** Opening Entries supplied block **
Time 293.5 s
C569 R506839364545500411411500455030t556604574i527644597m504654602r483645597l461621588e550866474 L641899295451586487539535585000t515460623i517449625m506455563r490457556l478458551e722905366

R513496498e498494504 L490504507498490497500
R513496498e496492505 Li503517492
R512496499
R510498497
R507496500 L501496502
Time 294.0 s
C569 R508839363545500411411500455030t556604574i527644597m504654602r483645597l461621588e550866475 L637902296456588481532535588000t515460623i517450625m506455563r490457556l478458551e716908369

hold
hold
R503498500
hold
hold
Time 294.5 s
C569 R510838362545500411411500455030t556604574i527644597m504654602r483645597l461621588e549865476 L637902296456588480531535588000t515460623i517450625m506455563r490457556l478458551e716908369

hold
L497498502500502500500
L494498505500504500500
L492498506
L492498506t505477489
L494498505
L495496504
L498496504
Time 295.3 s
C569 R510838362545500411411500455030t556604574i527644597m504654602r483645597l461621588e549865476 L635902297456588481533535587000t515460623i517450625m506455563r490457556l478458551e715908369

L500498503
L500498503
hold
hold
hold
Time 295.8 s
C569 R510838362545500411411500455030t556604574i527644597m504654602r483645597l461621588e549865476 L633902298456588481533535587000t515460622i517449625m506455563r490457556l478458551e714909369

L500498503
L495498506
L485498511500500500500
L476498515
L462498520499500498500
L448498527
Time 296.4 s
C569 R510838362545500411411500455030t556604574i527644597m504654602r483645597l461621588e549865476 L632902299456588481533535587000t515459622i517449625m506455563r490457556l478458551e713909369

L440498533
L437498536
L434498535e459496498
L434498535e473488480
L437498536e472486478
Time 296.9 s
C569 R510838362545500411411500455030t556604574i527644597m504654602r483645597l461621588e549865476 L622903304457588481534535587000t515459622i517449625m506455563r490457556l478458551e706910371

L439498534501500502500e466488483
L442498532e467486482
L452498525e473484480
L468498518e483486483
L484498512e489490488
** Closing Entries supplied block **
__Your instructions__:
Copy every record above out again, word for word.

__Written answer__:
Time 293.5 s
C569 R506839364545500411411500455030t556604574i527644597m504654602r483645597l461621588e550866474 L641899295451586487539535585000t515460623i517449625m506455563r490457556l478458551e722905366

R513496498e498494504 L490504507498490497500
R513496498e496492505 Li503517492
R512496499
R510498497
R507496500 L501496502
Time 294.0 s
C569 R508839363545500411411500455030t556604574i527644597m504654602r483645597l461621588e550866475 L637902296456588481532535588000t515460623i517450625m506455563r490457556l478458551e716908369

hold
hold
R503498500
hold
hold
Time 294.5 s
C569 R510838362545500411411500455030t556604574i527644597m504654602r483645597l461621588e549865476 L637902296456588480531535588000t515460623i517450625m506455563r490457556l478458551e716908369

hold
L497498502500502500500
L494498505500504500500
L492498506
L492498506t505477489
L494498505
L495496504
L498496504
Time 295.3 s
C569 R510838362545500411411500455030t556604574i527644597m504654602r483645597l461621588e549865476 L635902297456588481533535587000t515460623i517450625m506455563r490457556l478458551e715908369

L500498503
L500498503
hold
hold
hold
Time 295.8 s
C569 R510838362545500411411500455030t556604574i527644597m504654602r483645597l461621588e549865476 L633902298456588481533535587000t515460622i517449625m506455563r490457556l478458551e714909369

L500498503
L495498506
L485498511500500500500
L476498515
L462498520499500498500
L448498527
Time 296.4 s
C569 R510838362545500411411500455030t556604574i527644597m504654602r483645597l461621588e549865476 L632902299456588481533535587000t515459622i517449625m506455563r490457556l478458551e713909369

L440498533
L437498536
L434498535e459496498
L434498535e473488480
L437498536e472486478
Time 296.9 s
C569 R510838362545500411411500455030t556604574i527644597m504654602r483645597l461621588e549865476 L622903304457588481534535587000t515459622i517449625m506455563r490457556l478458551e706910371

L439498534501500502500e466488483
L442498532e467486482
L452498525e473484480
L468498518e483486483
L484498512e489490488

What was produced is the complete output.